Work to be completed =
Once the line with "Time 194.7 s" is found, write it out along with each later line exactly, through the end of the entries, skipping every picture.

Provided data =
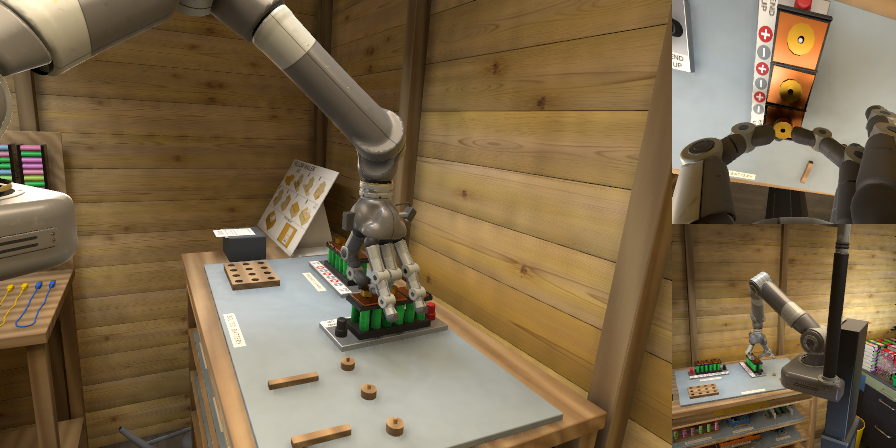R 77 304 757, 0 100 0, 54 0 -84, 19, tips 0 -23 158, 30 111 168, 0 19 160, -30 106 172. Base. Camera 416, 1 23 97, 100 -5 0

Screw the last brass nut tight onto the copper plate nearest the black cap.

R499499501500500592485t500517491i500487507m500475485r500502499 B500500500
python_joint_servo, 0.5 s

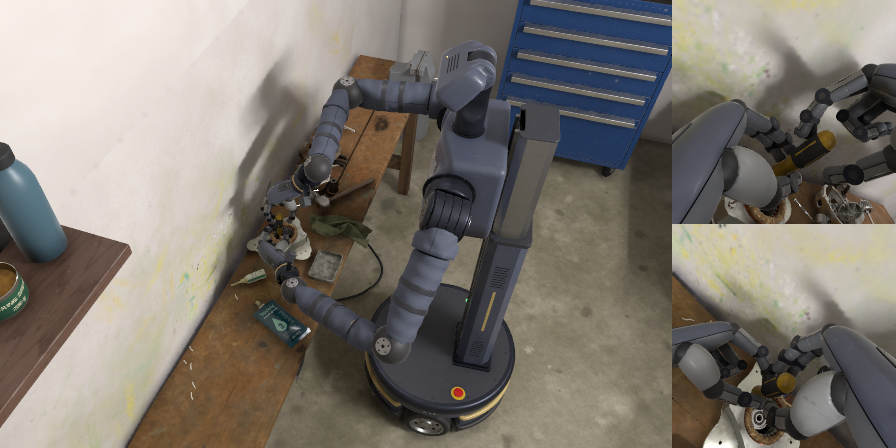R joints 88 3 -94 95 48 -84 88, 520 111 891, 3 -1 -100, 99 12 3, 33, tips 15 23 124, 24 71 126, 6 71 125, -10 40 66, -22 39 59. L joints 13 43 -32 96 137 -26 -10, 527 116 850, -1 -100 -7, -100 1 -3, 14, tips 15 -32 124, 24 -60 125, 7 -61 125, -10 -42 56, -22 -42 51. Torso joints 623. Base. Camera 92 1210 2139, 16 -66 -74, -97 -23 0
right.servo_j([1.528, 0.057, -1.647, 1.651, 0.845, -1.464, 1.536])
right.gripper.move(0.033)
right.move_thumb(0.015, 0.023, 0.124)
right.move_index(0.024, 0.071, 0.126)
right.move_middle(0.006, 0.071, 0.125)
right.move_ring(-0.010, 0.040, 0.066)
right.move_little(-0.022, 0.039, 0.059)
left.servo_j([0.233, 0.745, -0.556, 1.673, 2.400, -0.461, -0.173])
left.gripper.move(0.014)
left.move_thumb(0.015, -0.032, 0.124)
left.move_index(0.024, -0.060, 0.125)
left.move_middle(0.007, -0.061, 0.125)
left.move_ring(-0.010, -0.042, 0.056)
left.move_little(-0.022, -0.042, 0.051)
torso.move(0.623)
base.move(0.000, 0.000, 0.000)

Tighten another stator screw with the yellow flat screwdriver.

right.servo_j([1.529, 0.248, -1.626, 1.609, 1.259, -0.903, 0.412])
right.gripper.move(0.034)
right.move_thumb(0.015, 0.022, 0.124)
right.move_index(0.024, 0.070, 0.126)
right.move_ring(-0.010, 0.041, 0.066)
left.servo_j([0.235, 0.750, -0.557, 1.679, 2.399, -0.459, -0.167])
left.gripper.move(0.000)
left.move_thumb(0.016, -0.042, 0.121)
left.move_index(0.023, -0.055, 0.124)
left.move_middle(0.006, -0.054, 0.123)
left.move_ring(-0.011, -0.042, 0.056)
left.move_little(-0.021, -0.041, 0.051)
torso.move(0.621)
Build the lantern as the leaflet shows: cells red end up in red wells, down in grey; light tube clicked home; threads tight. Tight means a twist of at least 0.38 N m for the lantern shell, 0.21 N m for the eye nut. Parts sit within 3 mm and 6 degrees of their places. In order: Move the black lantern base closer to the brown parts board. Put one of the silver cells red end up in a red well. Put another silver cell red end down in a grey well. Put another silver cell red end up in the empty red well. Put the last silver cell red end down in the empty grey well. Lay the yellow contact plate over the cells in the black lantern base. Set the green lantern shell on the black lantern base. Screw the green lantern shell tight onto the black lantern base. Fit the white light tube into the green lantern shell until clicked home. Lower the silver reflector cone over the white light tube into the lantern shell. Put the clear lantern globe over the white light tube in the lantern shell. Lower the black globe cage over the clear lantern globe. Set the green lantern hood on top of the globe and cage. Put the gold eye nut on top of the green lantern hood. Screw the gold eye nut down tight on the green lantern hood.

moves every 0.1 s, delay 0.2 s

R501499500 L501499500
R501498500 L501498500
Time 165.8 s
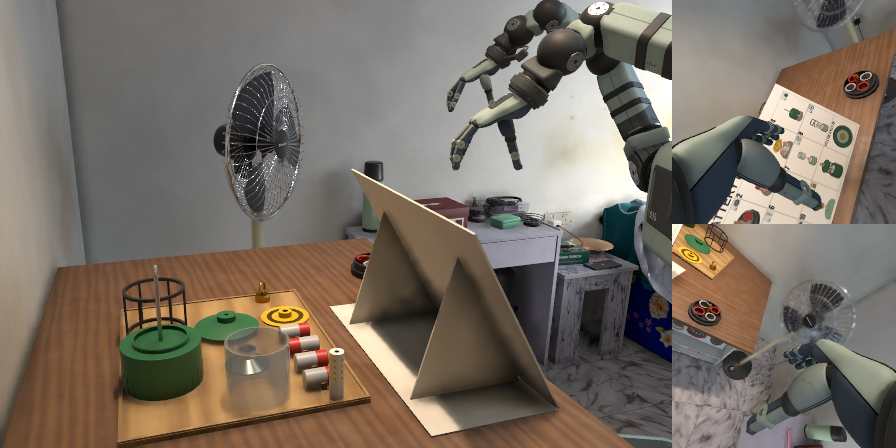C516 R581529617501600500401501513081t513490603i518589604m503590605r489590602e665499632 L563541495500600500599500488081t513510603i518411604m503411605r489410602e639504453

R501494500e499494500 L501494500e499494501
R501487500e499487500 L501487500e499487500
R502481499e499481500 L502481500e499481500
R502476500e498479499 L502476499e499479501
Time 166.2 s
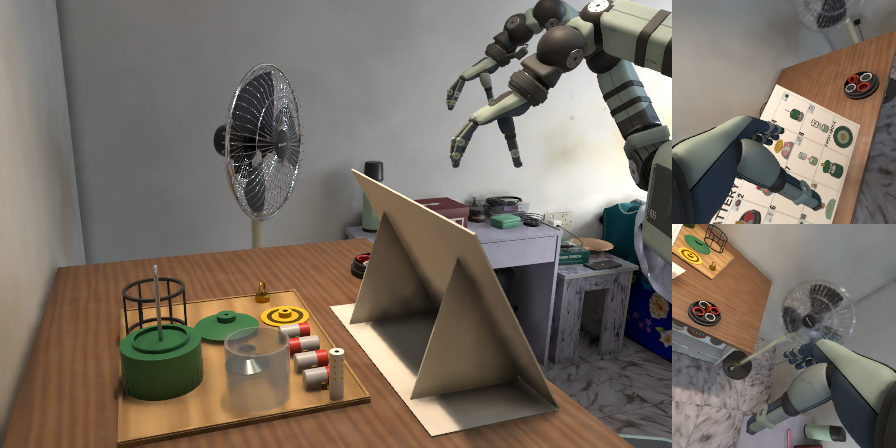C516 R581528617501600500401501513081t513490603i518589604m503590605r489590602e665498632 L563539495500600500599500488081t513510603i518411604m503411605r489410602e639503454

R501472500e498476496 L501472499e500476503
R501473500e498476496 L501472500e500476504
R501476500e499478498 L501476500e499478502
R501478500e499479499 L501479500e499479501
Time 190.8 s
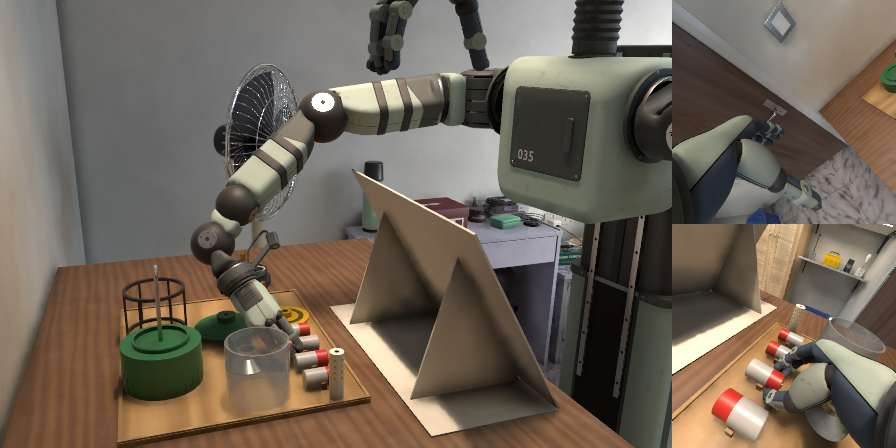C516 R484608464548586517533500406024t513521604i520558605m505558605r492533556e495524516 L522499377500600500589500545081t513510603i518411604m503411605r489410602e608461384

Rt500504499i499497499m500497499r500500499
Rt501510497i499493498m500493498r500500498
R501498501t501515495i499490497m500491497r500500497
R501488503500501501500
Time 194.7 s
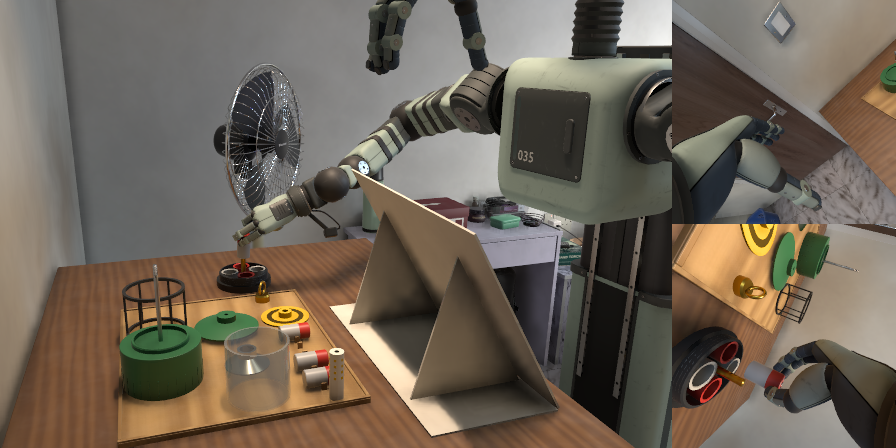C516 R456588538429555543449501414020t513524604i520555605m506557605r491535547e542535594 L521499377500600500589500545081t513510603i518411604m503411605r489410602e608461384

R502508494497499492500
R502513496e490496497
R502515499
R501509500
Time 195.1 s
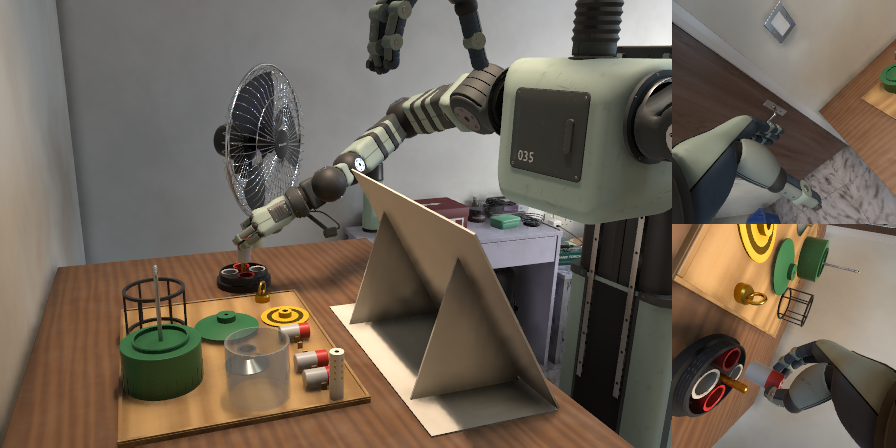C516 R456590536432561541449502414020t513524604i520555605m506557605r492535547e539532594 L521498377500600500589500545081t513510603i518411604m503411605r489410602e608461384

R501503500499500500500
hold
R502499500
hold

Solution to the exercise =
Time 194.7 s
C516 R456588538429555543449501414020t513524604i520555605m506557605r491535547e542535594 L521499377500600500589500545081t513510603i518411604m503411605r489410602e608461384

R502508494497499492500
R502513496e490496497
R502515499
R501509500
Time 195.1 s
C516 R456590536432561541449502414020t513524604i520555605m506557605r492535547e539532594 L521498377500600500589500545081t513510603i518411604m503411605r489410602e608461384

R501503500499500500500
hold
R502499500
hold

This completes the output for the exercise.